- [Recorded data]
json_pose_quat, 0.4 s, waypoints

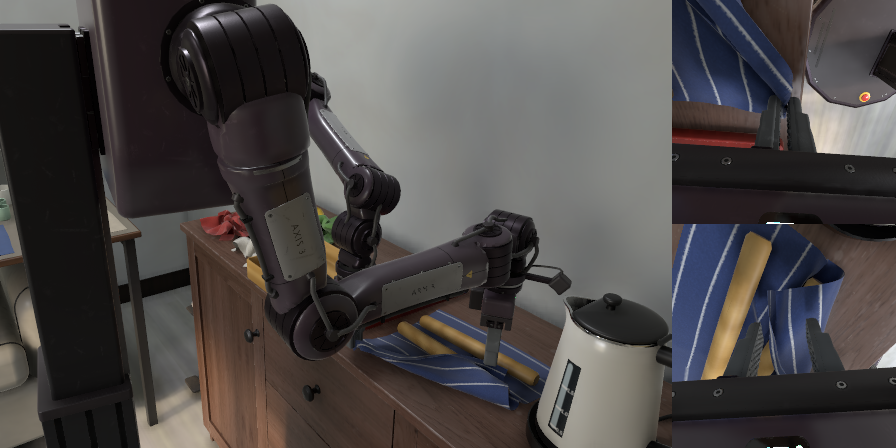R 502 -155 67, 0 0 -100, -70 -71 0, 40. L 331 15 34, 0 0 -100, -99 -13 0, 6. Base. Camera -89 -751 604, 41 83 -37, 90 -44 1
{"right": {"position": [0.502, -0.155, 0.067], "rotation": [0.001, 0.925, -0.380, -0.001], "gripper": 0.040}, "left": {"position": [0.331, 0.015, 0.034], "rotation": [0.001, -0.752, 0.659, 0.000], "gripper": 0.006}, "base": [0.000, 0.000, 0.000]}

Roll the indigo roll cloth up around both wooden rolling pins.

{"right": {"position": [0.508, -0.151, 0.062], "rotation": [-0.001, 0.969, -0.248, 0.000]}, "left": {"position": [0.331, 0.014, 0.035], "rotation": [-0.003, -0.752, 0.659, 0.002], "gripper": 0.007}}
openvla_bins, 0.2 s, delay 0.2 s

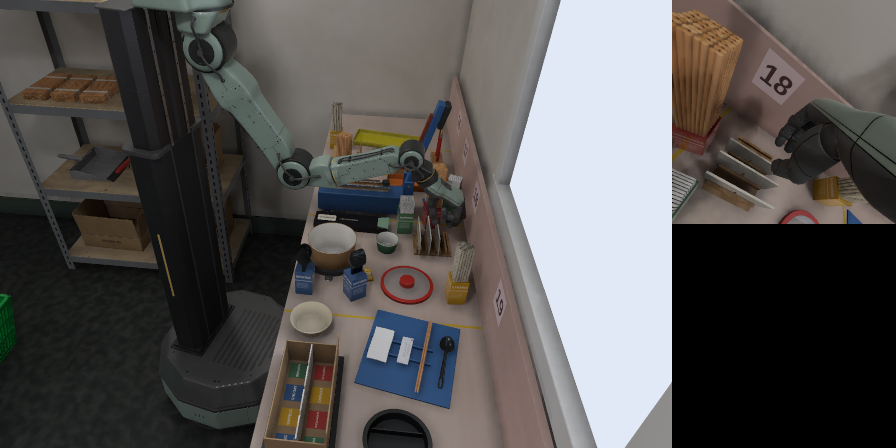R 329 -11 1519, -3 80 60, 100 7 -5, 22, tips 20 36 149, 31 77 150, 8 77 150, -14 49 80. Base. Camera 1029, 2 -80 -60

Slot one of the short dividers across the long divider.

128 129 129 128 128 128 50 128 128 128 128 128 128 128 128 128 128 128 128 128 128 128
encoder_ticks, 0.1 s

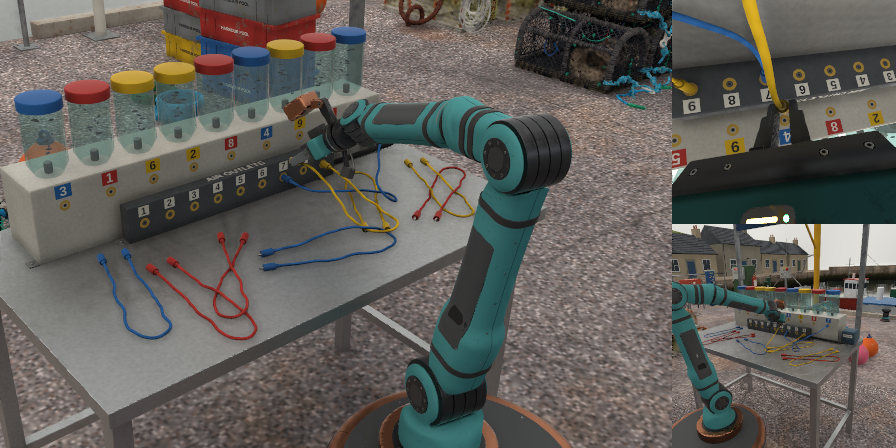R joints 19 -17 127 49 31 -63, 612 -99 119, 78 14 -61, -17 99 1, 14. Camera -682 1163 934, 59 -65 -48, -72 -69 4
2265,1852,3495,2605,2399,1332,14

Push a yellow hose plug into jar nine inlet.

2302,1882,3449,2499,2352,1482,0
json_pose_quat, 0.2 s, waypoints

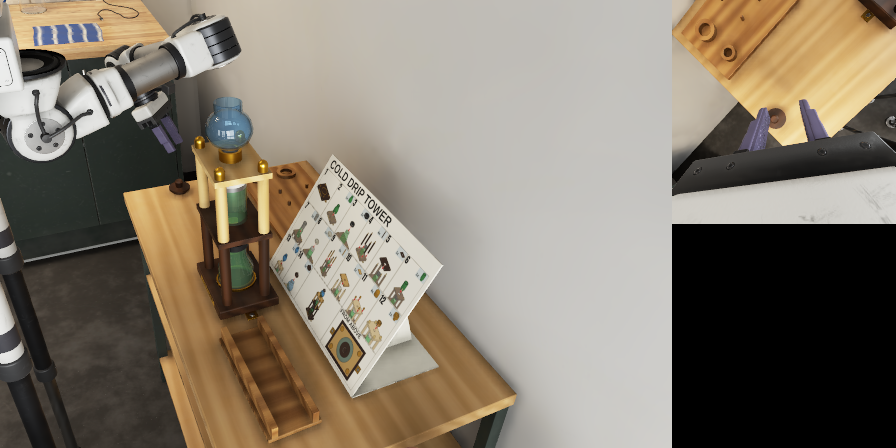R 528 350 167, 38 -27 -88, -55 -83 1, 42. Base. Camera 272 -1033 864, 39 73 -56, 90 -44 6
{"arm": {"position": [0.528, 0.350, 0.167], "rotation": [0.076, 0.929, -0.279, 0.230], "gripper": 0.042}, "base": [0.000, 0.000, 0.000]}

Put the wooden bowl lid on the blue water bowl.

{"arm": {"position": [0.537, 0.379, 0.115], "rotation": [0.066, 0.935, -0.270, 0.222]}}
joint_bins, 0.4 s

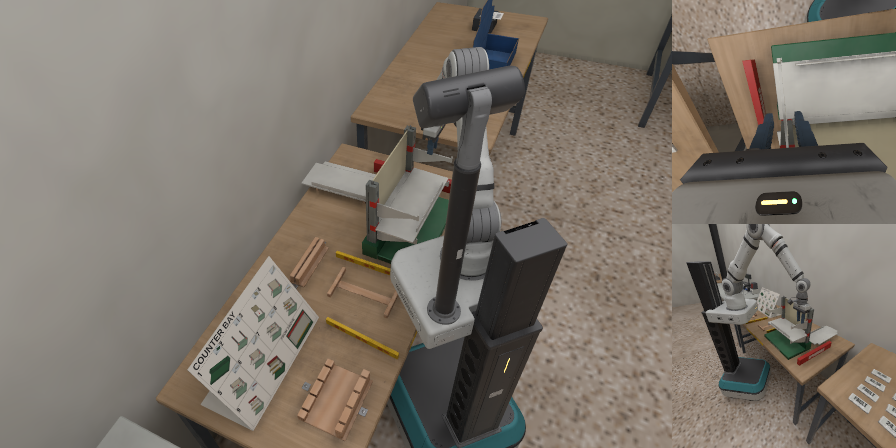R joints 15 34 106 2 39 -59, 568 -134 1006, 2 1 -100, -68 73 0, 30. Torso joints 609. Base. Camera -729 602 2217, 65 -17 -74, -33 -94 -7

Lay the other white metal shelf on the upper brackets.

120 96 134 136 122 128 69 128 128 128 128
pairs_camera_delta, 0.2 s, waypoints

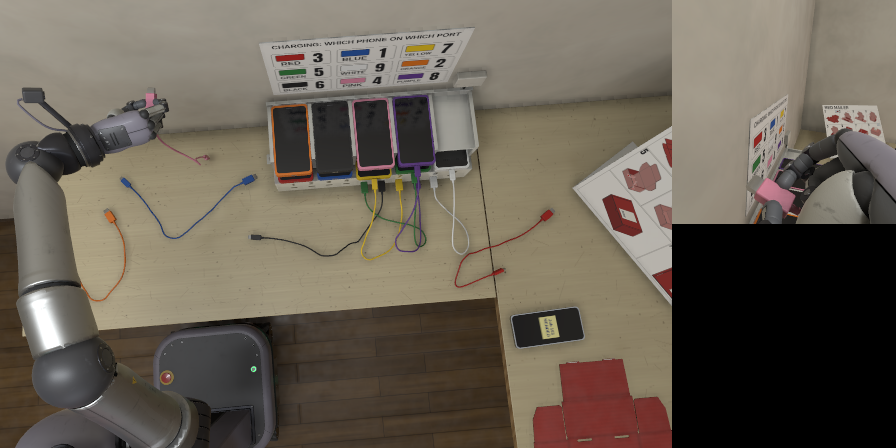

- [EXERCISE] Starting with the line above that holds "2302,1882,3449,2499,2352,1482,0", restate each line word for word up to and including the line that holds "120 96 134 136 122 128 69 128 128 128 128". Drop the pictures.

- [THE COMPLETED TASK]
2302,1882,3449,2499,2352,1482,0
json_pose_quat, 0.2 s, waypoints

R 528 350 167, 38 -27 -88, -55 -83 1, 42. Base. Camera 272 -1033 864, 39 73 -56, 90 -44 6
{"arm": {"position": [0.528, 0.350, 0.167], "rotation": [0.076, 0.929, -0.279, 0.230], "gripper": 0.042}, "base": [0.000, 0.000, 0.000]}

Put the wooden bowl lid on the blue water bowl.

{"arm": {"position": [0.537, 0.379, 0.115], "rotation": [0.066, 0.935, -0.270, 0.222]}}
joint_bins, 0.4 s

R joints 15 34 106 2 39 -59, 568 -134 1006, 2 1 -100, -68 73 0, 30. Torso joints 609. Base. Camera -729 602 2217, 65 -17 -74, -33 -94 -7

Lay the other white metal shelf on the upper brackets.

120 96 134 136 122 128 69 128 128 128 128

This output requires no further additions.